The latest statistics show that the nation’s mortgage crisis has nearly reached the breaking point.
Figures indicate the number of Americans who fell behind on their mortgage payments increased to a 20-year high in the 3rd quarter of the year.
The crisis seems to be the result of the fact that many homeowners found themselves unable to sell or refinance their houses.
The delinquencies increased to 5.59%, which was the highest such figure since the year 1986, according to a report by the Mortgage Bankers Association. Meanwhile, foreclosures hit a record high for the 2nd consecutive quarter.
Because of all the foreclosures, there’s a glut of available houses on the market. Sales of both new and existing homes are expected to decrease to 5.09 million in 2008. That would be 32% below the 2005 high of 7.46 million. At the same time, lenders are tightening standards for homeowner loans, making it more difficult for prospective buyers to purchase homes.
However, the Bush Administration is trying to alleviate the crisis through a 5-year freeze on some subprime loan rates. Numerous homeowners might be in danger of losing their homes were it not for the freeze.
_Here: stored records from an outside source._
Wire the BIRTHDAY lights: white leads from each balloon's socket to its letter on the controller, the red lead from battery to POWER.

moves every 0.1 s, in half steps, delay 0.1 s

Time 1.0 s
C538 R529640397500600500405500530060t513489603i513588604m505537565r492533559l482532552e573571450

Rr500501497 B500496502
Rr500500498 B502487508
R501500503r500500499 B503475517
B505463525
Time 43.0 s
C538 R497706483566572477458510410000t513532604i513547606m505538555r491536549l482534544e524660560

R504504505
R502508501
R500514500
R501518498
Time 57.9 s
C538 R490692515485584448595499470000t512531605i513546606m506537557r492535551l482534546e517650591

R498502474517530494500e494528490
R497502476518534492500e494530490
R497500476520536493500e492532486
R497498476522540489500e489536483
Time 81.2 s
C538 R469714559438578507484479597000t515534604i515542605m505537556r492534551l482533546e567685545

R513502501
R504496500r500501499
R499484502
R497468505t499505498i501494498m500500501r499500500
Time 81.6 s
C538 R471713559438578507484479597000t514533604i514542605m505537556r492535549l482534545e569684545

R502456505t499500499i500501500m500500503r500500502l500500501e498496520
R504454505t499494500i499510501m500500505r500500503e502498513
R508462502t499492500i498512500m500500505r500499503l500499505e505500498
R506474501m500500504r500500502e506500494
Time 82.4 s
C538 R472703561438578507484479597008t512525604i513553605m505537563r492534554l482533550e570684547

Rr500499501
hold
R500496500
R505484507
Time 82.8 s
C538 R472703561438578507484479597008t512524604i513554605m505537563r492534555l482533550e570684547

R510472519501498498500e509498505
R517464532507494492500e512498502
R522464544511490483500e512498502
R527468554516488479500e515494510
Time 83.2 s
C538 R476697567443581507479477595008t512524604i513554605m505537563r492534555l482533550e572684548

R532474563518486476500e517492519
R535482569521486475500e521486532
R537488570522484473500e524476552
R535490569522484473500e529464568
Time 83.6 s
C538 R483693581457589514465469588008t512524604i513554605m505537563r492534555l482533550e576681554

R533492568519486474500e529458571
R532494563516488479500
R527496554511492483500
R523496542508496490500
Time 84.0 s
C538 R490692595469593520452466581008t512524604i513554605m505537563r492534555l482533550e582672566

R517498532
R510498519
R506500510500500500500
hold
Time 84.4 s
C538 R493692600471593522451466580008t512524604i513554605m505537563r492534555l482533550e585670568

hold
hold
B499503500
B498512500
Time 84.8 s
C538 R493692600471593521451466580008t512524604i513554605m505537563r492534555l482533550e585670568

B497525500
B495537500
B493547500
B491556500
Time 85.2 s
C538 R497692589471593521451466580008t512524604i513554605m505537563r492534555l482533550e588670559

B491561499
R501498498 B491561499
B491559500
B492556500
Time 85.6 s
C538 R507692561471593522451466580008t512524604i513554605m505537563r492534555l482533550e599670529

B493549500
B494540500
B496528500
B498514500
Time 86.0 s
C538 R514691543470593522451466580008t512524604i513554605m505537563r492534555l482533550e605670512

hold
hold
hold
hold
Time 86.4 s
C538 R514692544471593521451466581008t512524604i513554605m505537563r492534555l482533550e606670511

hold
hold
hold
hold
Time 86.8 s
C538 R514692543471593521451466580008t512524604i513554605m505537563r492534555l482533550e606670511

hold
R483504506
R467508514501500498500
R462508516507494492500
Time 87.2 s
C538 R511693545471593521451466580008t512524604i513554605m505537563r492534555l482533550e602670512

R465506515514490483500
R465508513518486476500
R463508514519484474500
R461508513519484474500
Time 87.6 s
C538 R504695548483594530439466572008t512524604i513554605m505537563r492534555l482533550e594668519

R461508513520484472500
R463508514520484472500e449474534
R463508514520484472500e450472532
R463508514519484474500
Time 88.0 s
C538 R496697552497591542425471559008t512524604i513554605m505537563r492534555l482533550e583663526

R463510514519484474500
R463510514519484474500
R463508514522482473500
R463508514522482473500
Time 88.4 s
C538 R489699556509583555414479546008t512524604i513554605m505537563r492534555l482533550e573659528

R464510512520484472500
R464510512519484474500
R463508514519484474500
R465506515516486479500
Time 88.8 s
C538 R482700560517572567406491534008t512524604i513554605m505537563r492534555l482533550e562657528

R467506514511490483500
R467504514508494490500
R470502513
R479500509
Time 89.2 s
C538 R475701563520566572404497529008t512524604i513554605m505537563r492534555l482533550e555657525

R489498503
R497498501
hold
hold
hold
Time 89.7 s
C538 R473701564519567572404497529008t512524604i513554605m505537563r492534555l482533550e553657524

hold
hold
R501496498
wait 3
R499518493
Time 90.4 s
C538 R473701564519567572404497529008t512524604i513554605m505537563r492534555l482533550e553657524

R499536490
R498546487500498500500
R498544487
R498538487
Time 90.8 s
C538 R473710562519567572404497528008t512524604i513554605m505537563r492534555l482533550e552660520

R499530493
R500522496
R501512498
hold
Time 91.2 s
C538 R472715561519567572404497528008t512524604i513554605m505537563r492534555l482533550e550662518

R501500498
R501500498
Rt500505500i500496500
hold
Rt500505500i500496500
Approximately 20% of adjustable rate subprime loans experienced late payments during the quarter.
The crisis appears to be worst in California and Florida, two states that have been hard-hit by the housing slump. Meanwhile, housing permits in the U.S. have dropped 5 consecutive months, decreasing to a 14-year low, according to a report by the U.S. Commerce Department.
Housing experts do not expect an end to the current housing mess until the middle of 2008. It’s unclear at this point, however, whether the housing crunch will lead to an all-out recession. Officials with the Federal Reserve Board have said they plan to do everything possible to keep recession at bay.